MODELING IN SOCIAL SYNAMICS: A DIFFERENTIAL APPROACH
This research proposes a major expansion of a simulation of pedestrian motion based on the model of pedestrian motion by Helbing-Moln ar-Farkas-Vicsek (HMFV). This model uses a combination of social and physical forces to determine how the individuals in the model move and interact. The purpose of this expansion is to fold characteristics concerning age, gender, ethnicity, and culture differences into the model, so as to be able to capture reliable differences due to these four factors. Such results could then be used to improve our ability to model social dynamics. This will be done by giving each individual in the simulation, certain traits and characteristics, related to culture, ethnicity, gender, and age. The simulations would then demonstrate how these variations in individual characteristics can affect individual behavior and group behavior, as in a crowd. These four factors (culture, ethnicity, gender, and age) will certainly provide a sufficient space to be interesting. However, there are also interesting cases wherein one would want to model groups of individuals with similar characteristics. These shall be concentrated on at first, expanding the dimension of the space as experience is gained. The distribution of these traits in the simulated populations will be stochastic so as to have flexibility to model a variety of situations (e.g. night club fire, a sporting event, a subway platform). Having stochastic distributions of traits will allow the opportunity to determine how sensitive the overall crowd behavior is to small changes in distributions of the traits. It will also allow us to model "worst case" scenarios so that those engaged in crowd control (or building design) can prepare for the most detrimental outcome.

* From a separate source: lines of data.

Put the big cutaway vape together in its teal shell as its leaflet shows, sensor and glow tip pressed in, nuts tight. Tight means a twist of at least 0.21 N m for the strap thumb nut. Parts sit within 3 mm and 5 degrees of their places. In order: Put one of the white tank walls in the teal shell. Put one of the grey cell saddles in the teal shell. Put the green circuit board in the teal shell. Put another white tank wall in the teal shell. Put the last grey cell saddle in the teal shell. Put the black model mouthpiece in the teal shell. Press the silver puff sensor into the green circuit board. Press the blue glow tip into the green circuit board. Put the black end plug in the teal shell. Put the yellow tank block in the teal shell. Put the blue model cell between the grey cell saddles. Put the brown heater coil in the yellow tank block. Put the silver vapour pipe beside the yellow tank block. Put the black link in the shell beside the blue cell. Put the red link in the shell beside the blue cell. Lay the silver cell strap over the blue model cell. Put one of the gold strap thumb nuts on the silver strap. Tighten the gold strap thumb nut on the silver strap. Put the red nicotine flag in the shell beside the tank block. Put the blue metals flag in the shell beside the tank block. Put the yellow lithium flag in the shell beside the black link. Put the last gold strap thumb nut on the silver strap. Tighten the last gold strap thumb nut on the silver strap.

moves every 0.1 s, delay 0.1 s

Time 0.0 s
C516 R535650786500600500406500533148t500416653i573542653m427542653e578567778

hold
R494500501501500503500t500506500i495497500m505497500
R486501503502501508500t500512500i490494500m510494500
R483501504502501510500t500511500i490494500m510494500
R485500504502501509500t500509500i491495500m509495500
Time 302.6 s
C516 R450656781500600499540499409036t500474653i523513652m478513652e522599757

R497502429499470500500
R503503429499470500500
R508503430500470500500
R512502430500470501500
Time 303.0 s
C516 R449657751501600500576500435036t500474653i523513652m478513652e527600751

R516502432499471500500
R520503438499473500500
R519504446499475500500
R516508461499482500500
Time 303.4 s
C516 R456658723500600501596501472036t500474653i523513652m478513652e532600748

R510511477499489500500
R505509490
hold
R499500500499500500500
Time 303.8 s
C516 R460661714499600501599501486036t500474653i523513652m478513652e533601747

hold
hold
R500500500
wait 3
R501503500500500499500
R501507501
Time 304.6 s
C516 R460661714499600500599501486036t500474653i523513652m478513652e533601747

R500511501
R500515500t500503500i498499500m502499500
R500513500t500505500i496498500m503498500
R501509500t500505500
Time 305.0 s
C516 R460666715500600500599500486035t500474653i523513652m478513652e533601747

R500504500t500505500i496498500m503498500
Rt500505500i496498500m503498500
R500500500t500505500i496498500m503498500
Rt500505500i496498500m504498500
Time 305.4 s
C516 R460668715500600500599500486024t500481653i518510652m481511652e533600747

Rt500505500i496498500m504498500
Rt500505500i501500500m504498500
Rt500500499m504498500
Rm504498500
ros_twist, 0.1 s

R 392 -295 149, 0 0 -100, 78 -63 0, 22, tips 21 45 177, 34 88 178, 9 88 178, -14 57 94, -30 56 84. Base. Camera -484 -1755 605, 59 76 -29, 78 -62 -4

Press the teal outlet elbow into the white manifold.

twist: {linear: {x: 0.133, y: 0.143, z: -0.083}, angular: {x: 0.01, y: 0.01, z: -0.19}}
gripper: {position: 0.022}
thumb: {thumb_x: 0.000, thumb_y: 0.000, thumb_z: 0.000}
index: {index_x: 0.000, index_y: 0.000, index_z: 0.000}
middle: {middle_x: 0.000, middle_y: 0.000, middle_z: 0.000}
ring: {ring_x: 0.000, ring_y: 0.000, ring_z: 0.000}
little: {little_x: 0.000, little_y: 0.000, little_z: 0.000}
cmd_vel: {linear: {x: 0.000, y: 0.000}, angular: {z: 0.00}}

Recent world events prompt research in understanding crowd behavior in emergencies such as nightclub fires, stadium accidents, and subway bombings. The continual threat of global terror and the potential for mass panic could lead to more fatalities of people who are crushed or trampled. This project will use mathematical modeling and simulations to construct models of pedestrian interactions under various situations. The results will be validated using actual crowd movement data obtained from videos from various scenarios. The findings will provide understanding of the influence and importance of social variability under various conditions. The goal of this effort is to provide a more realistic simulation model of crowd behavior under both panic and non-panic conditions by considering individual differences in age, gender, culture and ethnicity. This would be a valuable tool for police departments, the military, and others to use for event handling or in terrorist situations. It could also be used for building design to accommodate cultural differences.